Tre anni dopo, nel 1892, crearono il primo movimento con ripetizione minuti mai realizzato — e lo vendettero a Louis Brandt frères, la ditta che sarebbe diventata Omega. Nel 1921 arrivò il primo orologio al mondo con ore saltanti. Nel 1934 il primo orologio scheletrato. Nel 1946, un capolavoro di ingegneria quasi incomprensibile: il movimento più sottile al mondo, appena 1,64 millimetri.
Audemars Piguet faceva cose impossibili e le regalava al mondo senza chiedere applausi.
Oggi è ancora di proprietà delle famiglie fondatrici — caso unico tra le grandi maison svizzere. Certe radici non si tagliano.
Ora riprendiamo da dove eravamo rimasti...
Il ragazzo di Ginevra con la matita
Gérald Charles Genta nasce il 1° maggio 1931 a Ginevra, da madre svizzera e padre di origini piemontesi. Il cognome è italiano nordico — e lui lo sentiva, quella doppia anima. A casa si parlava di eleganza con la stessa naturalezza con cui si parlava di precisione.
L'infanzia non fu facile. Il nonno aveva un negozio di caffetteria e specialità, ma i tempi erano duri e i soldi scarsi. La sua formazione non fu orologeria: fu oreficeria e gioielleria. A vent'anni, nel 1951, ottenne il diploma federale svizzero di orafo-gioielliere. Non sapeva ancora che il mondo lo ricordasse per tutt'altro.

All'inizio guadagnava dieci, quindici franchi per disegno. Andava in giro in macchina uno studente che voleva diventare artista, con una cartella di schizzi sul sedile del passeggero. L'obiettivo era mille franchi al mese.
La svolta arrivò nel 1954, quando aveva ventitré anni. Universal Genève lo incaricò di disegnare un orologio per la SAS, la Scandinavian Airlines, che stava inaugurando i nuovi voli artici attraverso il Polo Nord. Il problema era tecnico e quasi romantico insieme: in quelle latitudini estreme, il campo magnetico terrestre impazzisce, e gli strumenti di bordo con lui. Serviva un orologio antimagnetico. Il risultato fu il Polerouter — un nome che evocava ghiaccio, altitudini impossibili, avventura. Fu un successo clamoroso. La carriera di Genta era cominciata.

Nel 1959 ridisegnò la Constellation per Omega. Fu in quel momento che qualcuno cominciò a chiamarlo "star designer". Ma lui non si fermò mai a lungo sullo stesso palcoscenico. Lavorava in modo indipendente, senza legarsi a nessuna manifattura, perché la libertà era il presupposto di tutto. Collaborava su base occasionale, il che gli permetteva di disegnare per marchi concorrenti nello stesso periodo, come se fosse regista freelance in una Hollywood dove tutti volevano la sua firma. Nel corso della vita avrebbe disegnato oltre centomila orologi. La moglie Evelyne conserva ancora un archivio di tremilaquattrocento design inediti. Un'eredità di linee e idee che nessuno ha ancora visto del tutto.
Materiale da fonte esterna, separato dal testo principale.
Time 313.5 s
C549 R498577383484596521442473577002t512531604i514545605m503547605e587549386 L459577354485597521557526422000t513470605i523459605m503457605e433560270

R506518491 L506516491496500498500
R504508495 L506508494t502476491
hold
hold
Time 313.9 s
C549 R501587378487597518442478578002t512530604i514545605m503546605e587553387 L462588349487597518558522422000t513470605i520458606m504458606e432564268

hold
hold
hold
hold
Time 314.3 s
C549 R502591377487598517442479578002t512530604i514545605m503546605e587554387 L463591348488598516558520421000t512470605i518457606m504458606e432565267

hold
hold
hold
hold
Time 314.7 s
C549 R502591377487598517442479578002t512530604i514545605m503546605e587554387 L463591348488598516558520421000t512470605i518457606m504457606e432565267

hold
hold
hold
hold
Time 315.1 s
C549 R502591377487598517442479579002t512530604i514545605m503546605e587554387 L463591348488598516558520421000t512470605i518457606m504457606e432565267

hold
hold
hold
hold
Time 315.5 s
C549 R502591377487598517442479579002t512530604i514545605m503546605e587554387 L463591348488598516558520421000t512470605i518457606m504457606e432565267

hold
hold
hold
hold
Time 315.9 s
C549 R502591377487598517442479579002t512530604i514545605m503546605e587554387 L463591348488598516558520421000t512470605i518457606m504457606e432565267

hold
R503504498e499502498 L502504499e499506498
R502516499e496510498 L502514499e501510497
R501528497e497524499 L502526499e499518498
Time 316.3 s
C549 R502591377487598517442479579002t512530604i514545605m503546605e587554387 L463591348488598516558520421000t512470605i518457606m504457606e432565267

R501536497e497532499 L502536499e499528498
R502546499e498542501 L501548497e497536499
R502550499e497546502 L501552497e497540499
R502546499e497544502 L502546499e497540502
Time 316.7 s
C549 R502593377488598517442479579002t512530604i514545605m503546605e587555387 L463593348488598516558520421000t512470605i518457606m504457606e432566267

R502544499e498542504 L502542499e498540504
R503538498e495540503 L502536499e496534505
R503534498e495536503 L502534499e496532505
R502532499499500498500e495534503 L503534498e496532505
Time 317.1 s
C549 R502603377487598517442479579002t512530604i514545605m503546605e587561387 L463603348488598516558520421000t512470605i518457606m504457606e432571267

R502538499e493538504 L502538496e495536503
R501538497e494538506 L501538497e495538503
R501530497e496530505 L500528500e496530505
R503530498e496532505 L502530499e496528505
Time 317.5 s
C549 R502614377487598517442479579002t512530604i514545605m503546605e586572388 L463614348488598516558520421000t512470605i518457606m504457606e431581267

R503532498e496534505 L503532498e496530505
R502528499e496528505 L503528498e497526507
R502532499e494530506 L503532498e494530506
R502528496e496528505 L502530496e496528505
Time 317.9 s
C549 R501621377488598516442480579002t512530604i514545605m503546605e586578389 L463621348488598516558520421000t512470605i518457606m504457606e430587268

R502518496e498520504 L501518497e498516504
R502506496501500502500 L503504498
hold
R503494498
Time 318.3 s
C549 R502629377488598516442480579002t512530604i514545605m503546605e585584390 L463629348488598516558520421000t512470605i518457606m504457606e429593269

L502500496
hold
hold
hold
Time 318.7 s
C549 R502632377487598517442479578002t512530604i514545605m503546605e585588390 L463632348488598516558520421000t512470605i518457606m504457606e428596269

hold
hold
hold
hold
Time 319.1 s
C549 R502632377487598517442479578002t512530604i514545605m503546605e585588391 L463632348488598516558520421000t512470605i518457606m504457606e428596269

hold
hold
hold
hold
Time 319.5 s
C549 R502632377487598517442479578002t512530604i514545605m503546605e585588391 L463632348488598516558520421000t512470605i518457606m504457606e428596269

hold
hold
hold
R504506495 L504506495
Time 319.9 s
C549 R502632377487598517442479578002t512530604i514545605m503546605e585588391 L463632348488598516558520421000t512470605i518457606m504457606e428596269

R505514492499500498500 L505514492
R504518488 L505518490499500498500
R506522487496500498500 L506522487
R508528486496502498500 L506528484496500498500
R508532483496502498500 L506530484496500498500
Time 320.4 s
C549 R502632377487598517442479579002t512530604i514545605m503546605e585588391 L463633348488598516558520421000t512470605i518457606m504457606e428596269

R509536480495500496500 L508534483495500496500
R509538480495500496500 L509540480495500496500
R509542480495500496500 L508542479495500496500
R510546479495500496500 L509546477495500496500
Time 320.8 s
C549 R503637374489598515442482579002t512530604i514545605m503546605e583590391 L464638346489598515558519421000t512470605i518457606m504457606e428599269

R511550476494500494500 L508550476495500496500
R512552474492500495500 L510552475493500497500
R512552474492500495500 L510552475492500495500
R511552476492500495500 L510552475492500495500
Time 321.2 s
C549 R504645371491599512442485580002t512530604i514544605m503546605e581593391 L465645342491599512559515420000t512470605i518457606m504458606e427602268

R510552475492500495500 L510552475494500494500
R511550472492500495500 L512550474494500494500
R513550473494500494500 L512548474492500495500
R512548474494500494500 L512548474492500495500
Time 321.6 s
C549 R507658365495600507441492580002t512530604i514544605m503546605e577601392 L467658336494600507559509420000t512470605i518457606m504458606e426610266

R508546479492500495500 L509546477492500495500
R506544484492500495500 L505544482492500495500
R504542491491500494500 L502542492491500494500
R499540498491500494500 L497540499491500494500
Christie's lo chiamò "il Fabergé degli orologi". The Wall Street Journal scrisse che i suoi orologi erano "i più complicati e costosi al mondo".
La notte del palombaro
Quella sera del 10 aprile 1971, dopo la telefonata di Golay, Genta si sedette e cominciò a pensare. C'era un problema che frullava nella testa: Golay aveva detto "acciaio" — inoxydable, in francese — ma Genta, distolto da qualcosa, aveva capito "impermeabile". Imperméable. Due parole che si somigliano, due concetti che conducono a mondi diversi.
Ma fu quel fraintendimento il colpo di genio.
Pensando all'impermeabilità, la mente di Genta fece un salto all'indietro. Da bambino, sul Pont de la Machine di Ginevra, aveva visto qualcosa che non aveva mai dimenticato: un palombaro che veniva equipaggiato per la discesa. Tuta pesante, aria compressa, e quel casco — un elmetto di metallo, fissato alla tuta con otto bulloni e una guarnizione di gomma. Quella guarnizione era l'unica cosa che separava l'uomo dall'acqua, la vita dalla morte. Ogni bullone era essenziale. Ogni bullone era visibile. Quella struttura brutale, onesta, industriale, era anche bellissima.

In una notte sola, Genta disegnò il Royal Oak.
Otto lati. Otto viti visibili. Bracciale integrato con la cassa — un'idea che in orologeria non si era quasi mai vista, una rottura radicale con tutto ciò che era venuto prima. Il quadrante in petite tapisserie, quei piccoli quadrati in rilievo che sembrano trame di tessuto antico. Trentanove millimetri di diametro — enorme per l'epoca in cui gli orologi da uomo non superavano i trentasei. Soli sette millimetri di spessore.
Era un pezzo d'architettura industriale. Un oggetto che non chiedeva scusa a nessuno.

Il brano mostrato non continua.